Just how hard sponge diving is was illustrated by the only new enterprise on the waterfront. It was so new that it was not yet finished, and consisted only of masonry walls rising mysteriously around a couple of sunken bathtubs and a wire mesh fence. The walls grew at impressive speed, for there is no Southern languor in Florida building projects, and on the third day, the smaller tub contained a little alligator.
The whole affair was under the supervision, and seemingly the ownership, of a dark, wiry young man who was eager to explain its purposes. “Going to rassle gators. It’s easier than diving.”

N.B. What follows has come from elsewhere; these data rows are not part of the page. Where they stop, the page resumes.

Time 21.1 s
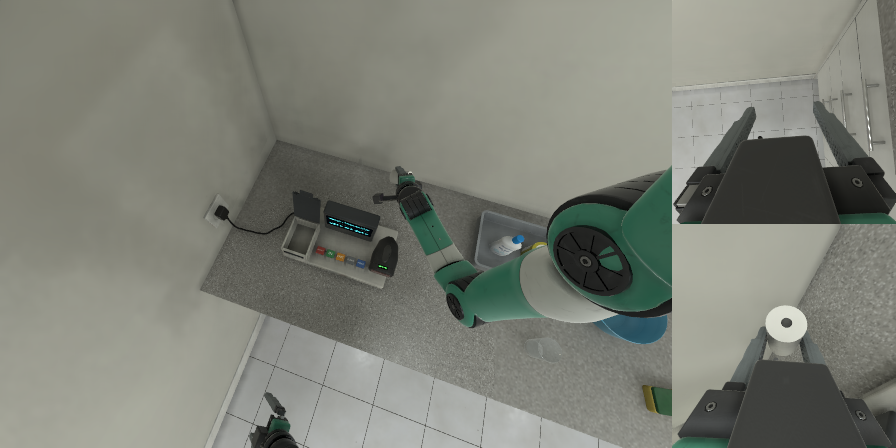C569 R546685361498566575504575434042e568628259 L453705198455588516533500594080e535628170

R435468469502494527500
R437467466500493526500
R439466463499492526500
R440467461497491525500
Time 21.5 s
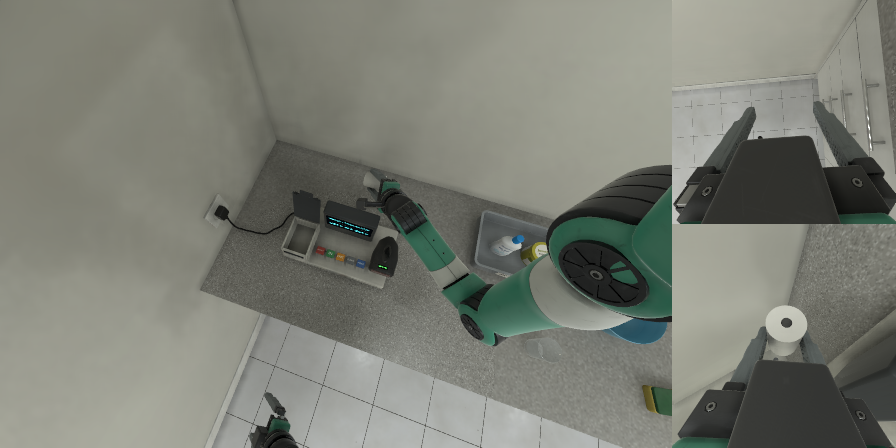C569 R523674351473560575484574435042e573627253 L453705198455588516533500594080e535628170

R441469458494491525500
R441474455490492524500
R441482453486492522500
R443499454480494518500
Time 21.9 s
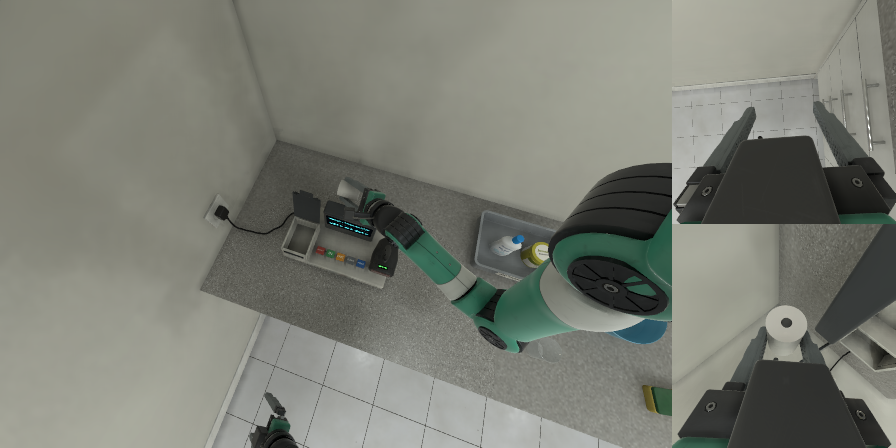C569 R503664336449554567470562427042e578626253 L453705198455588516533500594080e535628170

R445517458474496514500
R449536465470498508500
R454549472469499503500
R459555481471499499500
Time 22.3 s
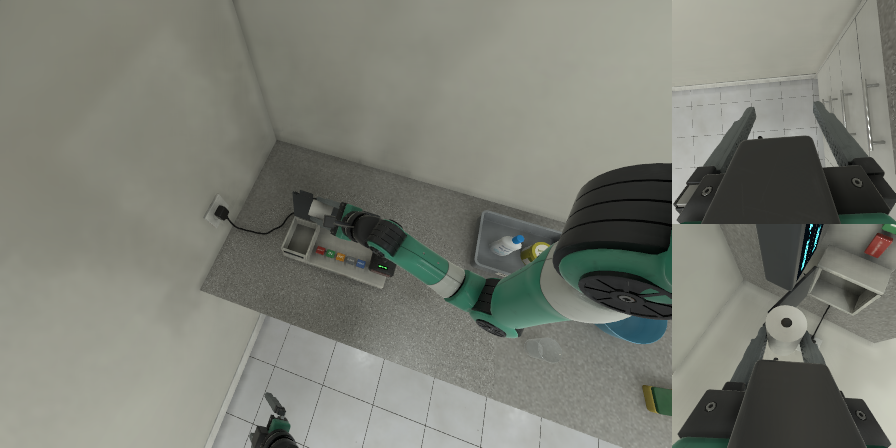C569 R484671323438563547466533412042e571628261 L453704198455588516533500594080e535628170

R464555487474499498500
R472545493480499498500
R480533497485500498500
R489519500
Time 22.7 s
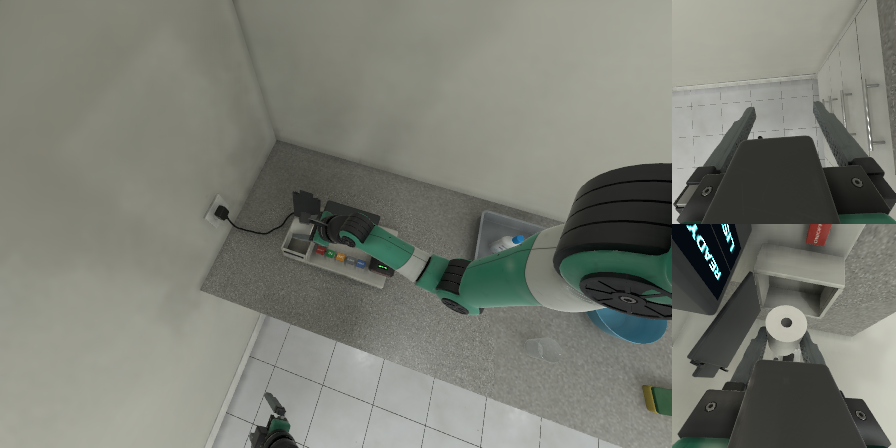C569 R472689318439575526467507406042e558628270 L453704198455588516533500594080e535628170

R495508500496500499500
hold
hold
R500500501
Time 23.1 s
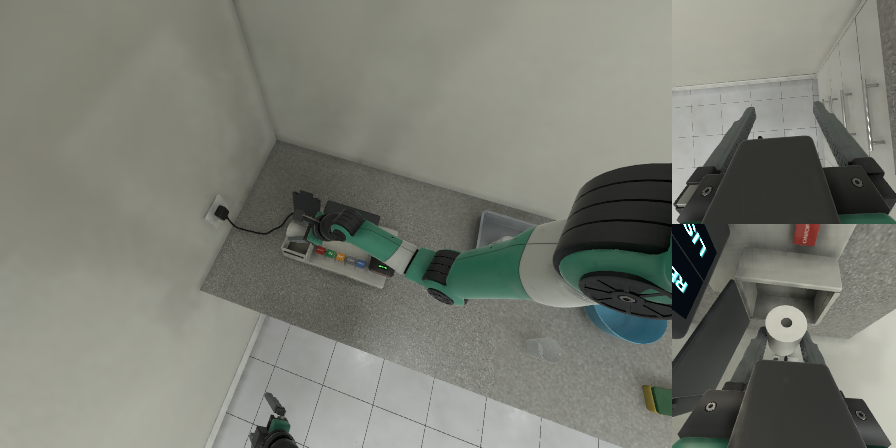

Specifically, he complained of walking against the current at an angle of 45 degrees. A wearing business, he said, but necessary because a diver moving with the current cannot see the sponges through the grass and weed flattened over them. Sharks he dismissed as a trifle. “The navy has never found a good shark deterrent.” Tarpon Springs is very conscious of the deficiencies of the navy. “You know what the Greeks use? Ordinary household vinegar. I was never bothered by sharks. But diving’s hard work. I made a stake at it, and now I’m going to try the gators. I’ve got a big one coming in a couple more days. This place needs a little variety.”
He looked down Dodecanese Street, which contained, at the moment, a number of elderly Greeks and a busload of soft-voiced, slowmoving, distinctly-middle-aged tourists. He himself and the yellowhaired exhibition diver were the only people in sight under the age of fifty. His resolute expression became a trifle wistful. “I hope it goes. In some ways, this is kind of a strange town.”